As noted at minimum we (Braintree Payments) feared this hazard. That's
reasonable because adding a NOT NULL constraint normally requires a
table scan while holding an exclusive lock. It's fairly obvious why
someone like us (any anyone who can't have downtime) would be paranoid
about any possibility of long-running operations under exclusive locks

I realize it's rhetorical flourish, but it hardly seems reasonable to
compare an actual hazard a database could plausibly have (an index it
is an optimization in the code that prevents it from happening -- a
naive implementation would in fact scan the full table on all NOT NULL
constraint additions) with something not at all related to database
(gas tank fires).

I simply do not accept the claim that this is not a reasonable concern
to have nor that this isn't worth documenting.
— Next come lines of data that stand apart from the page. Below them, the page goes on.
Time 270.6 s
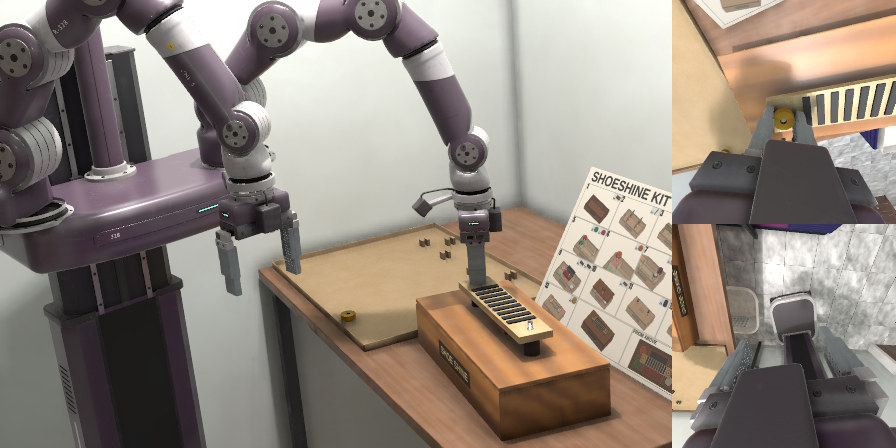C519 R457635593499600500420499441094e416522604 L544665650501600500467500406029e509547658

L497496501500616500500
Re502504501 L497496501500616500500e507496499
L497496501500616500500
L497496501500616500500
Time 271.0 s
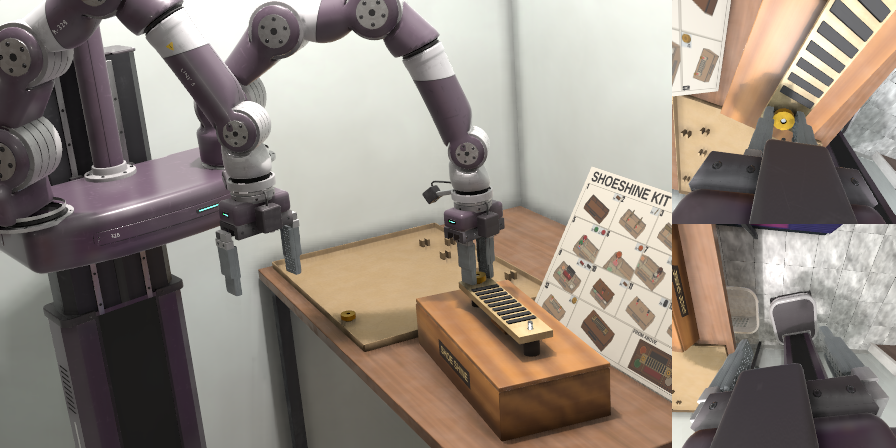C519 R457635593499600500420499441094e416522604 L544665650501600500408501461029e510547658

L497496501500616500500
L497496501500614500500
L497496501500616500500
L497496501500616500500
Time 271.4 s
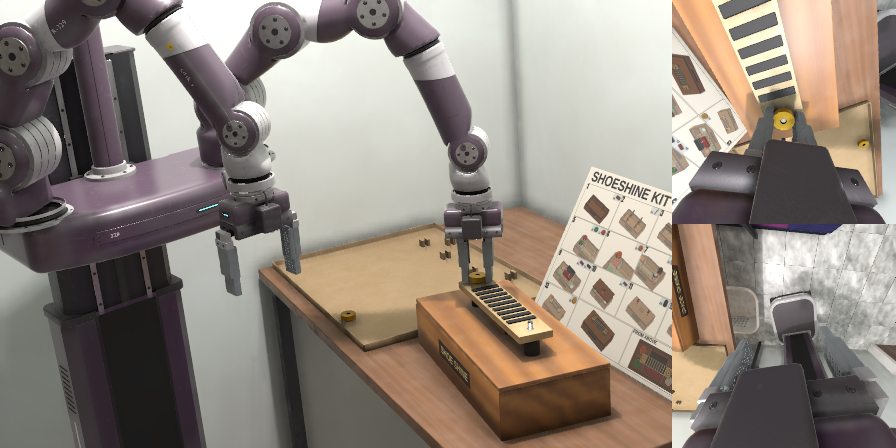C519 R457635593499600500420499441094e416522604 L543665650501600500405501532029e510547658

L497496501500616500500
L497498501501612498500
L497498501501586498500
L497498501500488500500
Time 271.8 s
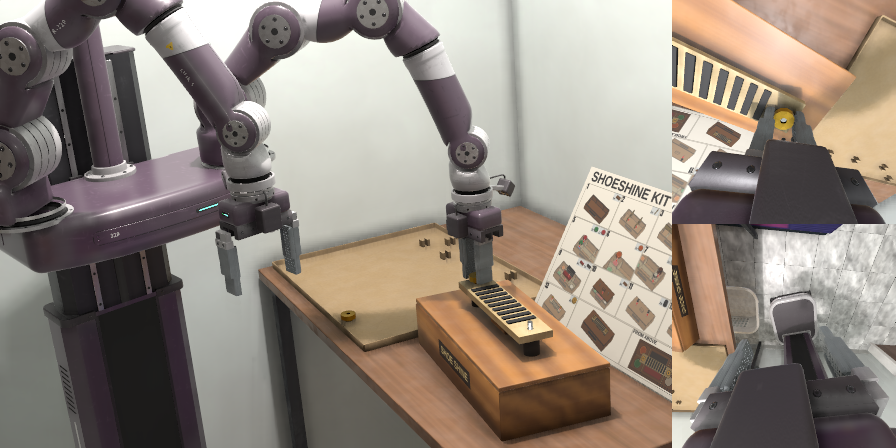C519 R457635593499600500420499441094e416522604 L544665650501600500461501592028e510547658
It was worth someone
taking the time to consider as an optimization in the code. And the
consequence of that not having been done could be an outage for an
unsuspecting user. Of all the things we would want to document DDL
that could require executing long operations while holding exclusive
locks seems pretty high on the list.

> I also think that the
> sentence makes the rest of the paragraph harder to understand, because
> the rest of the paragraph is talking about adding a new column with a
> default, and now suddenly we're talking about NOT NULL constraints.

I am, however, happy to hear critiques of the style of the patch or
the best way to document this kind of behavior.

I'm curious though what you'd envision being a better place for this
information. Yes, we're talking about new columns -- that's the
operation under consideration -- but the NOT NULL constraint is part
of the new column definition. I'm not sure where else you would
document something that's a part of adding a new column.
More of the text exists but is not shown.